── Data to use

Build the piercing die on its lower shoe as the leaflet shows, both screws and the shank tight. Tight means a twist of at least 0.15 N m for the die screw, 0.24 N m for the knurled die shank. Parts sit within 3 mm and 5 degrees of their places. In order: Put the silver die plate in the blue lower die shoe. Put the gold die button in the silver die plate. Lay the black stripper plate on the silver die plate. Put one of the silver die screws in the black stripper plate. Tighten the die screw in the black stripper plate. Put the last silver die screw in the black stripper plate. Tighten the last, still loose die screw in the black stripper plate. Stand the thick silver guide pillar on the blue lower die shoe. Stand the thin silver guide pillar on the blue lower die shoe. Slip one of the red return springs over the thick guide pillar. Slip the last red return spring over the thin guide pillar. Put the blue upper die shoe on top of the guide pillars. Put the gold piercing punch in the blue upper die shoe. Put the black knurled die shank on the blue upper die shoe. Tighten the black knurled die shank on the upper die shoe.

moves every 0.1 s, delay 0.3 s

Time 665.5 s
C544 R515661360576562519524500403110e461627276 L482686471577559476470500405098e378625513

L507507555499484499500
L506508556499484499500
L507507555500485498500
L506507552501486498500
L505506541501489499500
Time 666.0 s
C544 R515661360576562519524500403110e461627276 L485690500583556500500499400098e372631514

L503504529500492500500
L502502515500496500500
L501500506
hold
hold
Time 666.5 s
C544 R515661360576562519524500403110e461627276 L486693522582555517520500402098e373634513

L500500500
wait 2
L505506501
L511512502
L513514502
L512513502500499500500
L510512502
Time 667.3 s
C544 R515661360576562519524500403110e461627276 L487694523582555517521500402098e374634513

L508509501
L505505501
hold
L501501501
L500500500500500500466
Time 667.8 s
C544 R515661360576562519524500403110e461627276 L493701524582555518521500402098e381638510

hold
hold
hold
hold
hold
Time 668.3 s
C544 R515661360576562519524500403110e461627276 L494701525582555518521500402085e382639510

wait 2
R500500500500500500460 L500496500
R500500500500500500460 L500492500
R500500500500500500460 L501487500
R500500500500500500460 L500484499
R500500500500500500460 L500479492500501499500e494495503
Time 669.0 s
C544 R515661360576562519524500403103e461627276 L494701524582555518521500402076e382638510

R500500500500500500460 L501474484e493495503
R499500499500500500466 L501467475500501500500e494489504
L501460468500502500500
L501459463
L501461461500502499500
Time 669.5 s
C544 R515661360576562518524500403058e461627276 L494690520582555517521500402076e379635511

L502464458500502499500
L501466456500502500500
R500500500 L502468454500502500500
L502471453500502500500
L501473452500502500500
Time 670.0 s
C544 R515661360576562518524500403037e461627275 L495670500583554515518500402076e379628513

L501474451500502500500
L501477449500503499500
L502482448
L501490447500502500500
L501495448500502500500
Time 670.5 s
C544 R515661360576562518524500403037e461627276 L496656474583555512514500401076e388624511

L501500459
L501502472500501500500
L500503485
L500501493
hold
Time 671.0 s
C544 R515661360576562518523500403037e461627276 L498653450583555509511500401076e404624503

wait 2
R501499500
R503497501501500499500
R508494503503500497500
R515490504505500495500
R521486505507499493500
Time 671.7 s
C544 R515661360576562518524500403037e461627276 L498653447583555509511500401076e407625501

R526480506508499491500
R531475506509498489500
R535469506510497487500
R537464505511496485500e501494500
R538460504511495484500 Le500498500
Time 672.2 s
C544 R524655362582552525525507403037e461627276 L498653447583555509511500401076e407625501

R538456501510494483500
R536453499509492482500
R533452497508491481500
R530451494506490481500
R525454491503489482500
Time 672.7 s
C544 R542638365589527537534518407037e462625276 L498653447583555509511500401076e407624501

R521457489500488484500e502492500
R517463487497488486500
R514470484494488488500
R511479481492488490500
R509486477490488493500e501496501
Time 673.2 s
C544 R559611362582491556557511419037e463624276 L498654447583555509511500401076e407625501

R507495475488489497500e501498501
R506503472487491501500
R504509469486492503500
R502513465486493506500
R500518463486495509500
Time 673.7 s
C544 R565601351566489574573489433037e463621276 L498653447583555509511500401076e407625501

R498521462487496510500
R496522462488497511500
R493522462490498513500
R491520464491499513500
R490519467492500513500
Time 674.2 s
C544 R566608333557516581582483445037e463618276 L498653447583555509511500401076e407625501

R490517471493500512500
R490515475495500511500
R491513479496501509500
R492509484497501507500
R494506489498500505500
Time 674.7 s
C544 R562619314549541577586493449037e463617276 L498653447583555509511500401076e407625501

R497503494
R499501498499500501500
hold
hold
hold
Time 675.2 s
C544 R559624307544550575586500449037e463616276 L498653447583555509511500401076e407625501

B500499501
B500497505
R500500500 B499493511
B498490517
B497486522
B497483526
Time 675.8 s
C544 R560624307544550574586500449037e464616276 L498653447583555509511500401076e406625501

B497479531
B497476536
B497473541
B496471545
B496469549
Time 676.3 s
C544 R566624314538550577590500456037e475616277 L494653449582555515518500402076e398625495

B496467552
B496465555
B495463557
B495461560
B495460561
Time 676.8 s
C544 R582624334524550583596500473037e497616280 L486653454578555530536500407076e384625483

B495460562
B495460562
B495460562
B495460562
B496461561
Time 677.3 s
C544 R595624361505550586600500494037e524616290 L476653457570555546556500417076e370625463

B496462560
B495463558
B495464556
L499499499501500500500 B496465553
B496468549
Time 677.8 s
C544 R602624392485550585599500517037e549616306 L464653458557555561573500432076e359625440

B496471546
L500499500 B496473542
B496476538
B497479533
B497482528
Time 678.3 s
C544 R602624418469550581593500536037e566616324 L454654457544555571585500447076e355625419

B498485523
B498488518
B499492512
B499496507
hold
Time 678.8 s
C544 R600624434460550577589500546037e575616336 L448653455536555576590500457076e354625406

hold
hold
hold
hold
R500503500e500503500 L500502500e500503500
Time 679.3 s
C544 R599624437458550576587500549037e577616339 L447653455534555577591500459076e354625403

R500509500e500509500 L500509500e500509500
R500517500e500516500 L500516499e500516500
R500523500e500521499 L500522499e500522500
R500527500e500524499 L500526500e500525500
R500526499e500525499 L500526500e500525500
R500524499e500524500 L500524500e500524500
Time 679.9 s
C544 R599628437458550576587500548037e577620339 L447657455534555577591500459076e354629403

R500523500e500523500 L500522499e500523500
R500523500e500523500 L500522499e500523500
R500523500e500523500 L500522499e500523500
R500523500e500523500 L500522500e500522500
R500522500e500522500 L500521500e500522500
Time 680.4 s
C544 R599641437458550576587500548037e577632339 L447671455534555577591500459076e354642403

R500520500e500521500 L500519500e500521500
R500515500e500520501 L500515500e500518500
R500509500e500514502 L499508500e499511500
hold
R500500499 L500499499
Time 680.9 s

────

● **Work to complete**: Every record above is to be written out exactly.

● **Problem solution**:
Build the piercing die on its lower shoe as the leaflet shows, both screws and the shank tight. Tight means a twist of at least 0.15 N m for the die screw, 0.24 N m for the knurled die shank. Parts sit within 3 mm and 5 degrees of their places. In order: Put the silver die plate in the blue lower die shoe. Put the gold die button in the silver die plate. Lay the black stripper plate on the silver die plate. Put one of the silver die screws in the black stripper plate. Tighten the die screw in the black stripper plate. Put the last silver die screw in the black stripper plate. Tighten the last, still loose die screw in the black stripper plate. Stand the thick silver guide pillar on the blue lower die shoe. Stand the thin silver guide pillar on the blue lower die shoe. Slip one of the red return springs over the thick guide pillar. Slip the last red return spring over the thin guide pillar. Put the blue upper die shoe on top of the guide pillars. Put the gold piercing punch in the blue upper die shoe. Put the black knurled die shank on the blue upper die shoe. Tighten the black knurled die shank on the upper die shoe.

moves every 0.1 s, delay 0.3 s

Time 665.5 s
C544 R515661360576562519524500403110e461627276 L482686471577559476470500405098e378625513

L507507555499484499500
L506508556499484499500
L507507555500485498500
L506507552501486498500
L505506541501489499500
Time 666.0 s
C544 R515661360576562519524500403110e461627276 L485690500583556500500499400098e372631514

L503504529500492500500
L502502515500496500500
L501500506
hold
hold
Time 666.5 s
C544 R515661360576562519524500403110e461627276 L486693522582555517520500402098e373634513

L500500500
wait 2
L505506501
L511512502
L513514502
L512513502500499500500
L510512502
Time 667.3 s
C544 R515661360576562519524500403110e461627276 L487694523582555517521500402098e374634513

L508509501
L505505501
hold
L501501501
L500500500500500500466
Time 667.8 s
C544 R515661360576562519524500403110e461627276 L493701524582555518521500402098e381638510

hold
hold
hold
hold
hold
Time 668.3 s
C544 R515661360576562519524500403110e461627276 L494701525582555518521500402085e382639510

wait 2
R500500500500500500460 L500496500
R500500500500500500460 L500492500
R500500500500500500460 L501487500
R500500500500500500460 L500484499
R500500500500500500460 L500479492500501499500e494495503
Time 669.0 s
C544 R515661360576562519524500403103e461627276 L494701524582555518521500402076e382638510

R500500500500500500460 L501474484e493495503
R499500499500500500466 L501467475500501500500e494489504
L501460468500502500500
L501459463
L501461461500502499500
Time 669.5 s
C544 R515661360576562518524500403058e461627276 L494690520582555517521500402076e379635511

L502464458500502499500
L501466456500502500500
R500500500 L502468454500502500500
L502471453500502500500
L501473452500502500500
Time 670.0 s
C544 R515661360576562518524500403037e461627275 L495670500583554515518500402076e379628513

L501474451500502500500
L501477449500503499500
L502482448
L501490447500502500500
L501495448500502500500
Time 670.5 s
C544 R515661360576562518524500403037e461627276 L496656474583555512514500401076e388624511

L501500459
L501502472500501500500
L500503485
L500501493
hold
Time 671.0 s
C544 R515661360576562518523500403037e461627276 L498653450583555509511500401076e404624503

wait 2
R501499500
R503497501501500499500
R508494503503500497500
R515490504505500495500
R521486505507499493500
Time 671.7 s
C544 R515661360576562518524500403037e461627276 L498653447583555509511500401076e407625501

R526480506508499491500
R531475506509498489500
R535469506510497487500
R537464505511496485500e501494500
R538460504511495484500 Le500498500
Time 672.2 s
C544 R524655362582552525525507403037e461627276 L498653447583555509511500401076e407625501

R538456501510494483500
R536453499509492482500
R533452497508491481500
R530451494506490481500
R525454491503489482500
Time 672.7 s
C544 R542638365589527537534518407037e462625276 L498653447583555509511500401076e407624501

R521457489500488484500e502492500
R517463487497488486500
R514470484494488488500
R511479481492488490500
R509486477490488493500e501496501
Time 673.2 s
C544 R559611362582491556557511419037e463624276 L498654447583555509511500401076e407625501

R507495475488489497500e501498501
R506503472487491501500
R504509469486492503500
R502513465486493506500
R500518463486495509500
Time 673.7 s
C544 R565601351566489574573489433037e463621276 L498653447583555509511500401076e407625501

R498521462487496510500
R496522462488497511500
R493522462490498513500
R491520464491499513500
R490519467492500513500
Time 674.2 s
C544 R566608333557516581582483445037e463618276 L498653447583555509511500401076e407625501

R490517471493500512500
R490515475495500511500
R491513479496501509500
R492509484497501507500
R494506489498500505500
Time 674.7 s
C544 R562619314549541577586493449037e463617276 L498653447583555509511500401076e407625501

R497503494
R499501498499500501500
hold
hold
hold
Time 675.2 s
C544 R559624307544550575586500449037e463616276 L498653447583555509511500401076e407625501

B500499501
B500497505
R500500500 B499493511
B498490517
B497486522
B497483526
Time 675.8 s
C544 R560624307544550574586500449037e464616276 L498653447583555509511500401076e406625501

B497479531
B497476536
B497473541
B496471545
B496469549
Time 676.3 s
C544 R566624314538550577590500456037e475616277 L494653449582555515518500402076e398625495

B496467552
B496465555
B495463557
B495461560
B495460561
Time 676.8 s
C544 R582624334524550583596500473037e497616280 L486653454578555530536500407076e384625483

B495460562
B495460562
B495460562
B495460562
B496461561
Time 677.3 s
C544 R595624361505550586600500494037e524616290 L476653457570555546556500417076e370625463

B496462560
B495463558
B495464556
L499499499501500500500 B496465553
B496468549
Time 677.8 s
C544 R602624392485550585599500517037e549616306 L464653458557555561573500432076e359625440

B496471546
L500499500 B496473542
B496476538
B497479533
B497482528
Time 678.3 s
C544 R602624418469550581593500536037e566616324 L454654457544555571585500447076e355625419

B498485523
B498488518
B499492512
B499496507
hold
Time 678.8 s
C544 R600624434460550577589500546037e575616336 L448653455536555576590500457076e354625406

hold
hold
hold
hold
R500503500e500503500 L500502500e500503500
Time 679.3 s
C544 R599624437458550576587500549037e577616339 L447653455534555577591500459076e354625403

R500509500e500509500 L500509500e500509500
R500517500e500516500 L500516499e500516500
R500523500e500521499 L500522499e500522500
R500527500e500524499 L500526500e500525500
R500526499e500525499 L500526500e500525500
R500524499e500524500 L500524500e500524500
Time 679.9 s
C544 R599628437458550576587500548037e577620339 L447657455534555577591500459076e354629403

R500523500e500523500 L500522499e500523500
R500523500e500523500 L500522499e500523500
R500523500e500523500 L500522499e500523500
R500523500e500523500 L500522500e500522500
R500522500e500522500 L500521500e500522500
Time 680.4 s
C544 R599641437458550576587500548037e577632339 L447671455534555577591500459076e354642403

R500520500e500521500 L500519500e500521500
R500515500e500520501 L500515500e500518500
R500509500e500514502 L499508500e499511500
hold
R500500499 L500499499
Time 680.9 s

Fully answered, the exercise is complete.